西宮権現桜 (ヤマザクラ系。肉厚、半八重、中弁、僅かに薄緑色がかる。 比較的根元から枝分かれする。若葉と花の色のバランスは絶妙) |
小林一郎
(78期)
もう無いものととっくに諦めていた権現平の桜が残っていた?当時新太郎は荘川桜移植成功で方々から取材、執筆、対談、講演でいそがしく、自分の目で確かめるべく現地へ赴いたのは昭和38年の秋であった。最新式のカメラをフンパツして行ってはみたものの、実際は久野氏の撮った写真で見たよりもその荒れ様はひどかった。20数年前の調査の時に知り合った人達は皆亡くなっており、数10本の残された桜も殆どが後に篤志家の手で植えられたものと判った。それらしい3本がはたして権現桜かどうかは、その場で判断できる材料も人も無く、久野氏の手に入れた実が成長するまで待たねばならない。慣れぬ操作でロクに撮影できずに終わったカメラ同様中途半端な気持ちのまま新太郎は帰途についた。

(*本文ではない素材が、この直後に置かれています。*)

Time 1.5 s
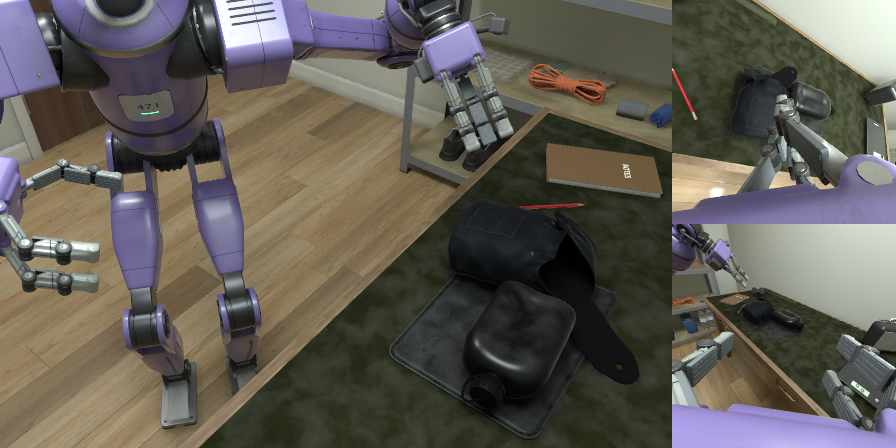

久野氏宅に植えられた実は順調に成育し、その姿は幹、枝葉、花とどれも権現桜の特徴を備えたもので、本より実生ゆえ戦前笹部氏の見た日本一の山桜そのものとは言い難いがその二世と判断しても間違いのないところとなった。久野氏はこの桜を笹部桜同様数多く増やした。一つには笹部桜を接木で増やすための最良の台木と判断したためでもあった。
北山緑化植物園内のバイオ研究室の様子 |
久野氏はまた権現桜のルーツをも探索しようとされたようだ。明治36年権現平に最初に植樹されたものは、南紀の山中にあった優秀なヤマザクラであったことから、氏は数年に亘って紀伊山中熊野古道中辺路あたりの古木を調査されていたが、これだと確信できるものは見つからなかったようだ。